Türkiye'de sendikaların kurulmasına rejim için bir tehlike olmadığına inanıldığında izin verilmiştir. İlk kurulduklarında grev ve toplu sözleşme hakkına sahip değillerdi. Devlet bu dönemde kendi üslubuna uygun sendika yöneticileri yetiştirilmesini güvence altına aldı ve 1963'te sendikalara grev ve toplu sözleşme hakkı tanındığında, 1947'den beri "yetiştirilen" sendika bürokratlarından artık kuşku duyulmuyordu. Zaten sendika aidatlarının check-off sistemiyle kaynaktan kesilip, sendika bürokrasisine verilmesi, sendikacıları hem birer devlet memuruna dönüştürdü, hem de sendikaları işçi tabanına yabancılaştırdı...
Elbette Türkiye'de sendikaların birer DİA'dan çok, doğrudan devlet aygıtının bir bileşeni işlevi görmelerinin Türkiye'deki devletin yapısı ve resmi ideolojinin kapsayıcılığıyla ilgisini ve belirleyicilik ilişkisini de gözden uzak tutmamak gerekir. Türkiye'deki devlet yapısı, devletten bağımsız, gerçek anlamada 'sivil' unsurların, 'özerk kurumların" ve odakların yaşamasına izin vermiyor. Üniversitelerin de üniversiteden çok herhangi bir bakanlık bürokrasisine benzemesinin nedeni budur.
1960'ların başında kurulan Devrimci İşçi Sendikaları Konfederasyonu (DİSK), başlarda Türk-İş Konfederasyonundan farklı bir gelişim seyri izlese de, bürokratik bir örgüt olmaktan kurtulamadı. 1990'larda memurların örgütlenmesiyle oluşan KESK ve diğer memur konfederasyonları da daha baştan bürokratik yozlaşmaya uğradılar...
Kaldı ki, bunların gerçek anlamada sendika sayılmaları dahi mümkün değildir, zira, grev ve toplu sözleşme hakları yok... Elbette bir hakkın kullanılması için onun mutlaka bir burjuva yasası maddesinde 'ifade edilmesi' gerekmez.

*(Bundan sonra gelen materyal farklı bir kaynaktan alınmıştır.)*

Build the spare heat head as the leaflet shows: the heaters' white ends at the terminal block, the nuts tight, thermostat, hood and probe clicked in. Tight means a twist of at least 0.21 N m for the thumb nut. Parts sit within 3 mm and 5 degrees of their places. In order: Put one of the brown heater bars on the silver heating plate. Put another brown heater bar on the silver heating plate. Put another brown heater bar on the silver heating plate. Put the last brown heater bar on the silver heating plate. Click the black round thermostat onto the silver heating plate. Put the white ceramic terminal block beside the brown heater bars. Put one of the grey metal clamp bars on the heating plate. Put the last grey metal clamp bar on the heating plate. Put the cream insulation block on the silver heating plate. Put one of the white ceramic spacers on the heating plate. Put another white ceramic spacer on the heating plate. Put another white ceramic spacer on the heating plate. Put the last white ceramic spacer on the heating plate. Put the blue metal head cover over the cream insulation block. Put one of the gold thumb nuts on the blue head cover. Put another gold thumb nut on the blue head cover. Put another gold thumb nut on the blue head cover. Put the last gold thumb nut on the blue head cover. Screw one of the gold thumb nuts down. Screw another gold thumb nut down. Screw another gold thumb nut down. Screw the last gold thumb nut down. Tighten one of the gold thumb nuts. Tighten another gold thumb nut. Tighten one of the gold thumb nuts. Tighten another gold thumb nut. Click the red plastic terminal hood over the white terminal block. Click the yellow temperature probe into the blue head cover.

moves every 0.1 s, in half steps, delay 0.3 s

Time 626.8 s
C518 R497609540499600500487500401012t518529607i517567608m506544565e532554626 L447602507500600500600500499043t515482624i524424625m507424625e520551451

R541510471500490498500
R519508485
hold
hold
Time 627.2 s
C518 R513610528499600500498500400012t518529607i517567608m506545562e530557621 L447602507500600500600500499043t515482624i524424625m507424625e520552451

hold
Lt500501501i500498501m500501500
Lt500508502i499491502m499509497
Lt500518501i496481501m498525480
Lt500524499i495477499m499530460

Aksi halde, bu tür bir yaklaşım, kendi meşruluğunu başkasının tarif etmesine razı olmak anlamına gelir... Yazık ki, işçi sınıfı bu basit 'meşruiyet' sorununu bugün dahi aşmış değil... Siz meşru hakkınızı kullanırsınız, başkalarının hak tanımına da itibar etmezsiniz... Eğer düzen içi mücadele perspektifinin ötesine geçmeyi başarmışsanız...
Devlet, aynı İşçi sendikalarında yaptığı gibi, grev ve toplu sözleşme hakkı dahi olmayan örgütlerin kuruluşuna izin vererek, sendika bürokrasinin yerleşmesini bekliyor. Daha şimdiden gerici bir bürokrasi söz konusu memur örgütlerinin başına çöreklenmiş durumda... Aidatların merkezi olarak kesilip, sendika bürokrasilerine gümüş tepside sunulmasıyla söz konusu örgütler çoktan "kendi devrimlerini" yapmış sayılırlar... Bundan sonra bütün sorun kimin "suyun başını' tutacağıyla ilgilidir... Tüm tartışmalar, kulisler, "mücadeleler" aidatları kimin 'tasarruf edeceğiyle' ilgilidir... Bunun için ilerici kavramlar ve söylemler dillerden hiç düşmez... Söz konusu örgütler bir yandan devlete 'değerli hizmetler sunarken', diğer yandan da 'işçi sınıfının, 'kamu emekçilerinin' yüksek çıkarlarından söz etmeye devam edeceklerdir...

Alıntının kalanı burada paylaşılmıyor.